I can identify with all to some degree, and especially with overthinking about it all. But the stop apologizing rings the loudest bell at this time in my life. When I am triggered I often respond with words or feelings of being sorry for being too much or in the way. My husband is good to call me out on this. He says, “You are being small, I don’t want you to be small in my life.” And he usually expects me to take back the apology. I am blessed by his care, but poor guy is having to fill in a deep rut in the road. I continue to grow in this area. Thanks for being real with us and challenging us to heal and grow.
Hi Bonnie, “It means we are leaving the hallways of our lives.” The movement that speaks most to me today is to “give myself permission.” To step out in faith and explore my likes and dislikes, and uncover beauty in the mundane. I remember the watercolor painting class video you made with one of your friends a few months ago, and I thought gee, that would be fun, but then didn’t pursue it any further. Last week, my husband brought home some info on a class and above the description was a painting of my favorite flower, a beautiful pink peony. God’s little reminder to me that it was worth pursuing so signed up today and really looking forward to it. Have a blessed week.

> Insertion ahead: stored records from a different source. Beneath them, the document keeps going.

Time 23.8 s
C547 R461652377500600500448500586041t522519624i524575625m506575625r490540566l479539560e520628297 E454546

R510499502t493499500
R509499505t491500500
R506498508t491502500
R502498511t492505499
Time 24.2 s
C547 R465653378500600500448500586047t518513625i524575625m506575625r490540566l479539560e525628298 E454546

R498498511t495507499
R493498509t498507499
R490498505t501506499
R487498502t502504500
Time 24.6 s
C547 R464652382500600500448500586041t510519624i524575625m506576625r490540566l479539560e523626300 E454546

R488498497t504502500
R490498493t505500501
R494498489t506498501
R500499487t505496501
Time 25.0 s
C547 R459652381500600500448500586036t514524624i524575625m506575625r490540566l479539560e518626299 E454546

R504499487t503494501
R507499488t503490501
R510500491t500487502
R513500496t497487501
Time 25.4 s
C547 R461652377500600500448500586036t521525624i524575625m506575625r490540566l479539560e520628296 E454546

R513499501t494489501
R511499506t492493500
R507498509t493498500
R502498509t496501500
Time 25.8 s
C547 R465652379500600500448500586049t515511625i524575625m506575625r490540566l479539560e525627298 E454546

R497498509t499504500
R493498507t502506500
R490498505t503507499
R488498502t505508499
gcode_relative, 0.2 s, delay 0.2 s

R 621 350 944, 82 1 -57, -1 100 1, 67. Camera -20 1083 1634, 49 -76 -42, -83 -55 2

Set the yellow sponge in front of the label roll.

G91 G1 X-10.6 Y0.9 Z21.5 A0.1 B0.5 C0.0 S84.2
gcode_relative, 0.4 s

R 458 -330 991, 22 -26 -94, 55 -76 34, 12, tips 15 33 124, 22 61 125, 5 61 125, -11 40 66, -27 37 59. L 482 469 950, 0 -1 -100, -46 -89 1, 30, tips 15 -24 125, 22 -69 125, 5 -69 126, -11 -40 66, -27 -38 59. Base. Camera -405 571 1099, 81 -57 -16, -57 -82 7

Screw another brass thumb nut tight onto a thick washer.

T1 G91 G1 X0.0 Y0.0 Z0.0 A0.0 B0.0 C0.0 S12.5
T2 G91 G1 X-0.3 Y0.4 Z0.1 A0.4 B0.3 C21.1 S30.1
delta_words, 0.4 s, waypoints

Thank you for this beautiful post! I have been paying attention much more in the past few months to these ongoing issues in my life & allowing God to help me. Like you, my body spoke so loudly that I didn’t really have a choice as to whether I would listen. Auto-immune issues-serious chemical sensitivities to fragrances that left me homebound, noise, light, insomnia, etc. God has been so kind to guide me in a better direction trying to work through all these issues, & By His grace, even ‘I’ can see progress in how I view myself!!!! Thank you for sharinh your heart through your posts. I am grateful to you & pray for God to continue to encourage you, & all of us, as we grow toward loving ourselves as He loves us!
Beautifully Encouraging:) Thanks for sharing.
I heard your interview on the “You’ve Got This with Kathy Lipp” podcast. Just came to your website and love this post, Bonnie. Thank you so much for sharing… It’s very helpful to me!
Thanks, Kathy! so wonderful you’re here. I love Kathi Lipp! 🙂
Bonnie, I love how practical this post is. I’ve experienced the struggle of being okay with being myself when I wonder if myself is meeting the needs of those around me. I’ve found so much freedom in resting in God’s sovereignty and truth that He made me uniquely the way I am to be used for His Kingdom. Thanks for a well-thought out post!
hi bobi, it’s beautiful to hear you share so vulnerably how God’s touching your heart and drawing you to be you… at rest. so glad you’re here. welcome!